L’accès à la conduite supervisée permet également à ces jeunes d’obtenir leur permis de conduire avec une expérience de conducteur plus conséquente, et représente ainsi un réel enjeu de sécurité routière.

Le travail de réflexion autour de la mise en œuvre de cette action a permis un rapprochement entre des partenaires intervenant sur les questions de mobilité. Il a ainsi offert la possibilité de développer des relations de proximité, et donc une meilleure collaboration entre des associations du territoire et le CCAS d’Angers autour de ces questions.Il permet aussi de proposer aux auto-écoles marchandes une solution pour les parcours de formation difficiles, et développe ainsi leur collaboration avec le CCAS d’Angers : les établissements ont en effet accueilli ce dispositif de manière positive, car il représente pour eux un outil de formation complémentaire. 

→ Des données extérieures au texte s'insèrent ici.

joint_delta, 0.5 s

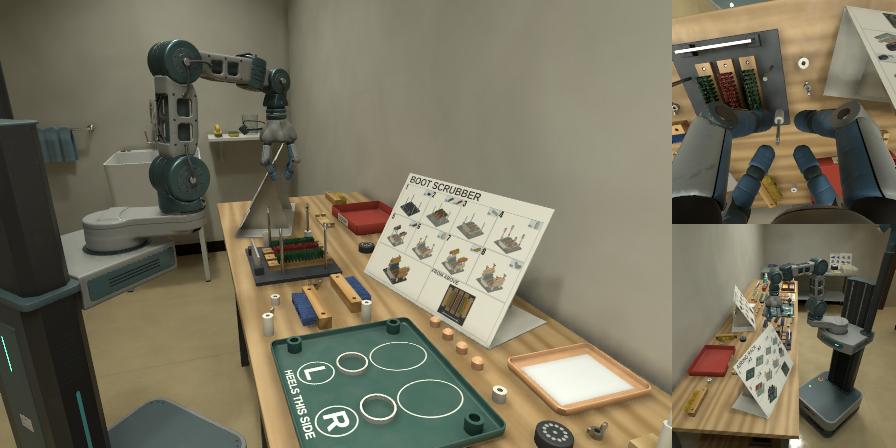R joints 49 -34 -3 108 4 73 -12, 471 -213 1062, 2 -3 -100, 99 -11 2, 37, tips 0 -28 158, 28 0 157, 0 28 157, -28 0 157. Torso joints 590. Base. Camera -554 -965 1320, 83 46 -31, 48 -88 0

Les jeunes bénéficiaires du tutorat expriment partager une expérience humaine forte avec leur tuteur, qui les accompagne à hauteur de 3 heures par semaine en moyenne, pendant 3 mois, soit un accompagnement intense et régulier, support au développement d’une relation jeune/retraité. Les jeunes sont issus pour la plupart de milieux modestes et de quartiers prioritaires de la Ville, et n’avaient pas eu pour certains l’occasion de sortir de leur quartier d’origine ou de la Ville. Le tutorat solidaire leur permet de dépasser leurs frontières, sociales et géographiques.Ainsi, au delà du parrainage en conduite, s’installe spontanément un parrainage plus global : échanges autour du projet professionnel, mise en relation avec des employeurs, rencontres culturelles en dehors des temps de tutorat... La relation régulière qui se tisse entre ces personnes issues de milieux sociaux différents entraîne une évolution du positionnement des jeunes (le mode d’expression, l’attitude, évoluent chez certains), avec des effets positifs pour l’insertion sociale et professionnelle.
Se développent également des liens entre les tuteurs, des échanges de pratique, la volonté de se former pour accomplir au mieux leur mission de tuteur… Cette action leur permet de contribuer à une action valorisante et stimulante, de s’impliquer humainement au cours de leur retraite et de conserver une utilité sociale.